How can we access al this additional memory. Well we have to leave the 8086's real mode and switch to the incredible Protected Mode. Do you want a codesegment of 4 GB? Do you want to put the entire Encyclopedia Brittanica in your datasegment? Well just do it, switch to Protected Mode (PM) and you've got access to all the memory you would ever want.

6. How the PC behaves in real mode

When you reboot the PC it enters a mode known as real mode. This mode gives maximum compatibility with the 8086 and some extra features (such as extended registers, faster instructions ,additional instructions etc. etc.).

In this mode memory is divided in segments of 64 KB (16 bits) with a total addressable space of 220 = 1024 KB. Memory locations are accessed through a segment:offset address (the so called logical address). Calculation of the physical address (the actual byte number in memory) is performed in the following way:

physical address = 10h*segment+offset

For example if we take segment 9000h and offset 8000h (logical address 9000:8000h) we get physical address 9000h*10h+8000h = 90000h + 8000h = 98000h. (Note that this address refers to the same physical memory location as for instance 9300:5000h so segments overlap in real mode) To access different segments, 16-bit segment registers (such as cs, ds and es) are used so that the maximum address is FFFF:000Fh = FFFFFh physical = 220.

The maximal address accessable address would be FFFF:FFFFh = 10FFEFh physical, but this can't be expressed in 20 bits.
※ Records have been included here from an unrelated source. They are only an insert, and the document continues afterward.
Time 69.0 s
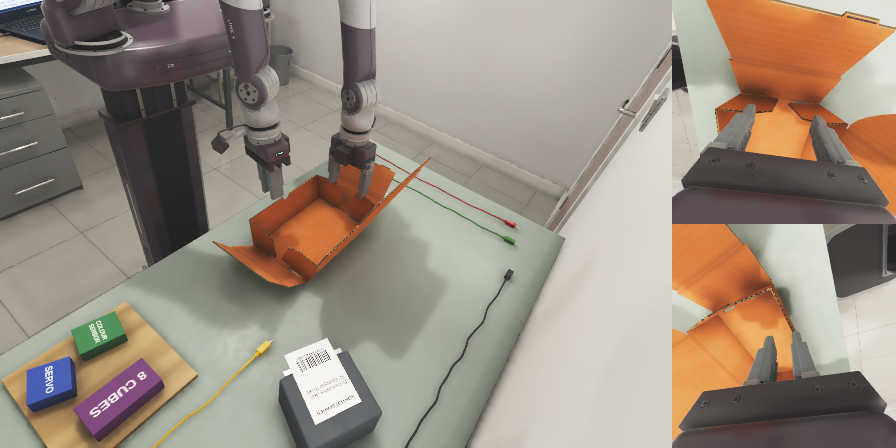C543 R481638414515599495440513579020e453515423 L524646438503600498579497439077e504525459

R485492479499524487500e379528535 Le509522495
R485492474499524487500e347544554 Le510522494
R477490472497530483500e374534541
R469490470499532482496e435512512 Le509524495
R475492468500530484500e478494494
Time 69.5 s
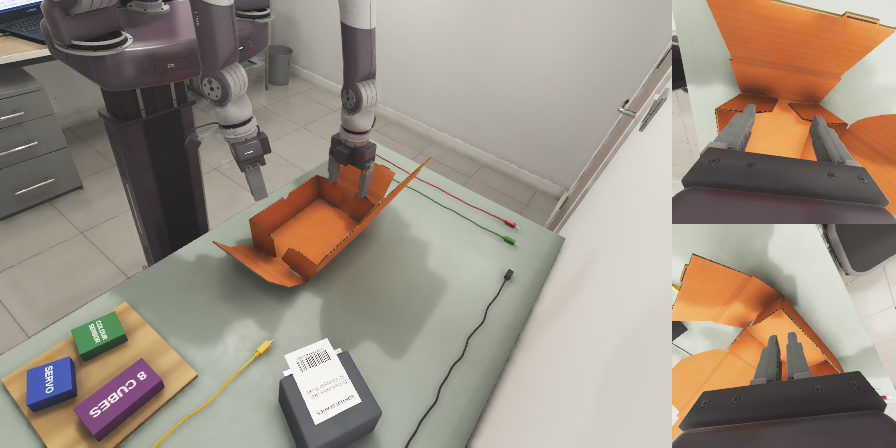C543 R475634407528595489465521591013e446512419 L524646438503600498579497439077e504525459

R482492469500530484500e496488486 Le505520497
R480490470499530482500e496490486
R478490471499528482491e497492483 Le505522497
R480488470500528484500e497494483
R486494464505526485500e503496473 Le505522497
However if we find a way to access an additional address line (the most famous A20 line) we can even use this additional FFFF:FFFFh-FFFF:000Fh=FFF0h=65520 bytes. (the so called High Memory Area (HMA)) But why do we have to enable this A20 line? Why isn't it enabled at boot up?

If the A20 line would be enabled then if we got the highest 20 bit address FFFF:000Fh = FFFFFh and we would go one byte further (FFFF:0010h) we would access the physical address 100000h (1 0000 0000 0000 0000 0000b), however at the 8086 there is no A20 (this is the 21st addressline because we start at A0) so that FFFF:000Fh+1= 0000:0000h dropping the carry. Because some programs use this memory wrap feature on the 8086, the A20 has to be disabled for complete backward compatibility.

There is however a way to enable this A20 address line (this is what himem.sys does on MS-DOS computers giving an additional memoryblock of almost 64K for device drivers and so on). We can use the keyboard controller to enable this A20 line, because the A20 line is logical ANDed with a keyboard controller output, which is disabled at boot up. This means that the 21st bit of an address is always: 0 AND x = 0. So all we have to do is enable this keyboard controller output to get: 1 AND x = x. (code to do this will be presented in a later chapter)

Now how can we access A31-A22 to get the 4 GB addressable memory space? You guessed it, by switching to protected mode. However in PM, memory management is quite a different ballplay so let's check it out.

7. How the PC behaves in Protected Mode

7.1 Segmentation in Protected Mode

In PM segmentation is performed in quite a different manner. Here a segmentregister (CS, DS, ES FS, GS or SS) contains a segment selector which is a pointer to a segment descriptor in the Global or Local Descriptor Table (GDT or LDT).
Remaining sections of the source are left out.